Fuente: Mundo Agropecuario BET 18/08/2024 11:23:13 hs

Los microARN pueden hacer que las plantas sean más capaces de soportar sequías, salinidad, patógenos y más. Sin embargo, en un estudio publicado en Nature Plants , los científicos de Texas A&M AgriLife Research… La entrada El estudio de microARN prepara el terreno para mejorar los cultivos se publicó primero en Mundo Agropecuario BET.


Los microARN pueden hacer que las plantas sean más capaces de soportar sequías, salinidad, patógenos y más. Sin embargo, en un estudio publicado en Nature Plants , los científicos de Texas A&M AgriLife Research muestran cuánto desconocíamos sobre los intrincados procesos que utilizan las plantas para producirlos.


Por Ashley Vargo, Universidad Texas A&M


Los microARN son pequeñas moléculas que pueden guiar a las proteínas para disminuir la expresión genética , y la ingeniería de versiones artificiales permite a los científicos apuntar a genes específicos para mejorar los cultivos.

«Aunque estas moléculas de microARN son muy pequeñas, su impacto es enorme», dijo Xiuren Zhang, Ph.D., profesor titular Christine Richardson en el Departamento de Bioquímica y Biofísica de la Facultad de Agricultura y Ciencias de la Vida de Texas A&M, profesor adjunto en el Departamento de Biología de la Facultad de Artes y Ciencias de Texas A&M e investigador principal del estudio.

Utilizando mutaciones precisas y un diseño experimental inteligente, los investigadores de Texas A&M AgriLife reevaluaron el panorama de los microARN en el organismo modelo Arabidopsis thaliana y descubrieron que menos de la mitad de ellos fueron identificados correctamente como microARN, mientras que los demás están mal categorizados o requieren más investigación.

Además de aclarar las moléculas de microARN genuinas en Arabidopsis thaliana, el estudio proporciona un diseño experimental eficaz para repetir el análisis en otros cultivos e incluso en animales, que probablemente necesiten una revisión similar.

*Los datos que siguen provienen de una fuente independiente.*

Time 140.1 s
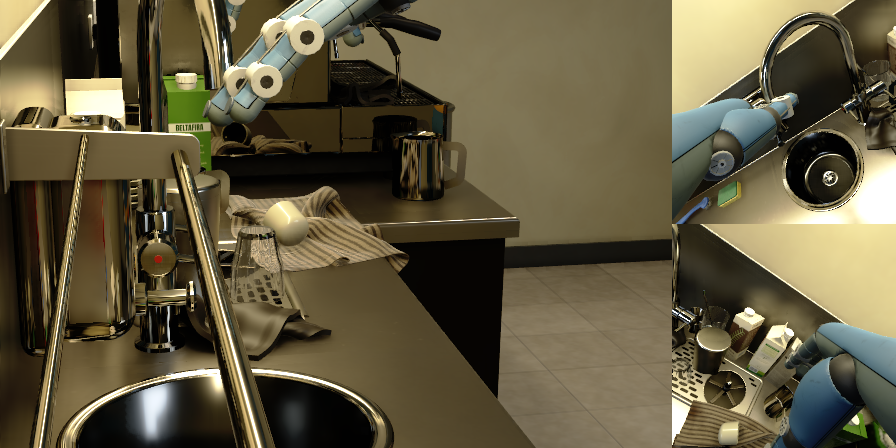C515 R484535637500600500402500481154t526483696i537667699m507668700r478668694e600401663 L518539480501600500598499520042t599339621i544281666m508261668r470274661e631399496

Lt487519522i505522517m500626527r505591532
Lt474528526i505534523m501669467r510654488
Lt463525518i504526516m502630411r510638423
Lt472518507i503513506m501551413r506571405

Los descubrimientos del equipo también los ayudaron a crear pautas actualizadas para el diseño de microARN artificiales, lo que abre la puerta a la mejora en cultivos como el maíz, el trigo, la soja y el arroz.

Xingxing Yan, asistente de investigación de posgrado, y Changhao Li, Ph.D., investigador asociado postdoctoral, fueron los primeros coautores del estudio.

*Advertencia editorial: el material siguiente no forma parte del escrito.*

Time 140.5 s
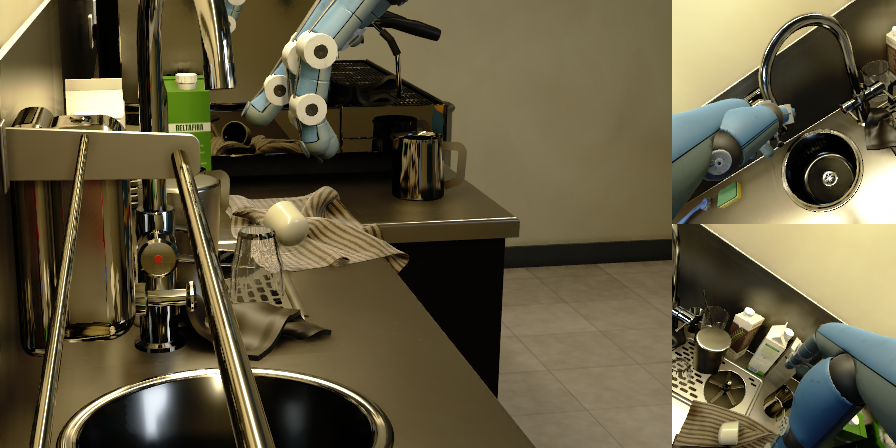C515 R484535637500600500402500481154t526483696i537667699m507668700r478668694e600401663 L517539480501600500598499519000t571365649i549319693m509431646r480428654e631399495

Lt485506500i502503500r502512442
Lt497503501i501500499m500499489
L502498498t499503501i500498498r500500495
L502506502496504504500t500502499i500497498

Un esfuerzo que ya lleva una década

Los microARN tienen una longitud uniforme de entre 21 y 24 nucleótidos, pero en las plantas, según Zhang, sus precursores tienen distintas formas y tamaños.

Debido a la diversidad estructural de los precursores, determinar qué características clave son más importantes para su procesamiento ha sido un desafío, y ha dejado la cuestión de cómo se generan los microARN en las plantas en gran medida sin explorar y sin verificar.

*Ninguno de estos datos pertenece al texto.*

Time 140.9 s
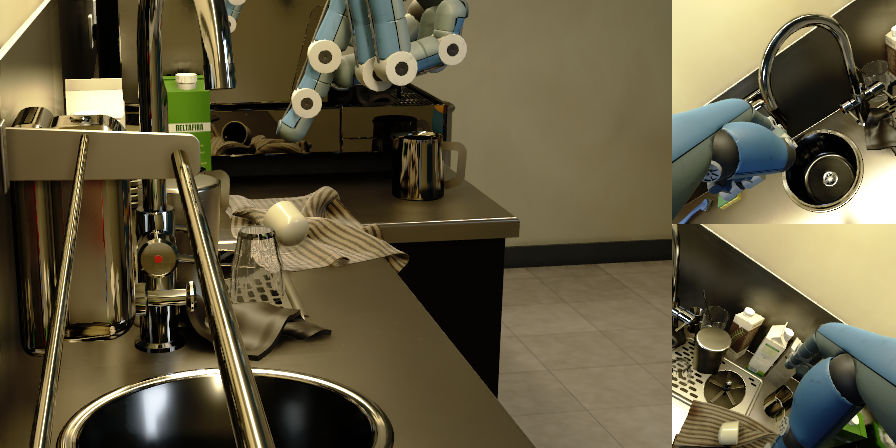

Hace unos diez años, dijo Zhang, él y su laboratorio encontraron un patrón entre un bucle en la estructura del microARN precursor y el primer sitio de corte. Este corte inicial es importante porque determina el primer nucleótido en la molécula de microARN madura, un factor importante para dirigirla a la ubicación correcta en una célula.

Desafortunadamente, de los 326 precursores de microARN postulados en Arabidopsis thaliana, solo unos pocos tenían el bucle de referencia ideal que encontró el laboratorio de Zhang, al menos según los modelos computacionales.

«Los modelos se basan en la química pura», dijo Zhang. «Se centran sólo en la energía libre, en lo que debería ser la forma más estable. Pero no pueden explicar por qué tantos precursores diferentes pueden terminar en productos del mismo tamaño».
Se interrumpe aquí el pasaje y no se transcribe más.